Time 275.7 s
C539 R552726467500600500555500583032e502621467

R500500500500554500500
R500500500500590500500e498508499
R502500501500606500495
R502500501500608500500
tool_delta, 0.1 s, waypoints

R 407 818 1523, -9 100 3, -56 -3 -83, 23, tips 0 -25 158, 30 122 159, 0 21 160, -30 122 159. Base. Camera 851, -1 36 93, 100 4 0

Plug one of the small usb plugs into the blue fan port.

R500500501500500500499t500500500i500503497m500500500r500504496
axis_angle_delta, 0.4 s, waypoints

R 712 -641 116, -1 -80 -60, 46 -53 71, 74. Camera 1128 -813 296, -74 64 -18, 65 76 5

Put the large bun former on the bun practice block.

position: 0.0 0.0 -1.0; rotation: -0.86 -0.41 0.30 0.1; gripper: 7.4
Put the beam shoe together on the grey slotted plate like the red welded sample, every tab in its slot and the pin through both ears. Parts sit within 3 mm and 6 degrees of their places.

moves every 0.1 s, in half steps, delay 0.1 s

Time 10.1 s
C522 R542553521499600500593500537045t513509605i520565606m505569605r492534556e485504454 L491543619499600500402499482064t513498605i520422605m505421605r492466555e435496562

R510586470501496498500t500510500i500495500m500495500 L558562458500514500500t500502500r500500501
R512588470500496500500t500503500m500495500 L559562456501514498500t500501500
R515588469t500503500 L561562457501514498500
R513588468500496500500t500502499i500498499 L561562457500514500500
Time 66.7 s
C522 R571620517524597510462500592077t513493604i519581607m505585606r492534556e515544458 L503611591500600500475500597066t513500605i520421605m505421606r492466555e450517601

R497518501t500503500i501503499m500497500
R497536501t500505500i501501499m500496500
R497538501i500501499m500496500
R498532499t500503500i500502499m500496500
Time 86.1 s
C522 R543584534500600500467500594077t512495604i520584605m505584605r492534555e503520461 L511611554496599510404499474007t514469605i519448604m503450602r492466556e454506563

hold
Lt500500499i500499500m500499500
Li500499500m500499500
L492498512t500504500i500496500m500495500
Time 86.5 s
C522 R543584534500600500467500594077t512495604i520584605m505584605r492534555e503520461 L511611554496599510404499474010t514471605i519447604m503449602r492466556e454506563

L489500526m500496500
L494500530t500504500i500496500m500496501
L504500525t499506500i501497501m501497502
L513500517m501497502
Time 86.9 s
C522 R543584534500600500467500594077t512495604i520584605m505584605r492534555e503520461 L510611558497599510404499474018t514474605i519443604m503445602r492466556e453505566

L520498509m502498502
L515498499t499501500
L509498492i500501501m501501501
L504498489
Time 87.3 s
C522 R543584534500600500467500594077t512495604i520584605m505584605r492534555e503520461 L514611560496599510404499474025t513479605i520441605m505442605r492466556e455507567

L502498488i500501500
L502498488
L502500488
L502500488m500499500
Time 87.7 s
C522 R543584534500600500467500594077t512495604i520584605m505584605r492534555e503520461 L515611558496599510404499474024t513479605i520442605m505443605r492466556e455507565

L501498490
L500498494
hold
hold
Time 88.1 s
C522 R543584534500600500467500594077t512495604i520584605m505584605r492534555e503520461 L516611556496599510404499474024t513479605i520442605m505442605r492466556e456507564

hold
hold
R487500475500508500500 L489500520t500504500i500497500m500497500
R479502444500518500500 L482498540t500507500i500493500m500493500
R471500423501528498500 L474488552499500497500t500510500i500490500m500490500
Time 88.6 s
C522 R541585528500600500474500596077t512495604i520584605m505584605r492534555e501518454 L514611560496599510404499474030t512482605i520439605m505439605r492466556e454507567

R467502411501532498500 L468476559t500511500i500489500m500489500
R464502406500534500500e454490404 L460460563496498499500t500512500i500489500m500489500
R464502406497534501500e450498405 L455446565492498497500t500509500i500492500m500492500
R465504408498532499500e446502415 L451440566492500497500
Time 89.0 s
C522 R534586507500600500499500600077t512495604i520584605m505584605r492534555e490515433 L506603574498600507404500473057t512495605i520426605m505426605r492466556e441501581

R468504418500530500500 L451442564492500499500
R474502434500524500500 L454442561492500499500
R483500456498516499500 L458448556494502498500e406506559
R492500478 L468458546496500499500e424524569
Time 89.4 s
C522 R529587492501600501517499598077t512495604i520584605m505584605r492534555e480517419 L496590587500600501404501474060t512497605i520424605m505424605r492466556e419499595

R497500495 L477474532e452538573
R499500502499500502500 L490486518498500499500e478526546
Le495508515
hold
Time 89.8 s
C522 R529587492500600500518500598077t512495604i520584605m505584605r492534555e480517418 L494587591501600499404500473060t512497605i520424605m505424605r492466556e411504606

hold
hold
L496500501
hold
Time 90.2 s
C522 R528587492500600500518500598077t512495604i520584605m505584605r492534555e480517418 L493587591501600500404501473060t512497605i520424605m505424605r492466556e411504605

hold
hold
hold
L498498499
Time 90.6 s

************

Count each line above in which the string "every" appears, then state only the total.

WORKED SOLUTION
2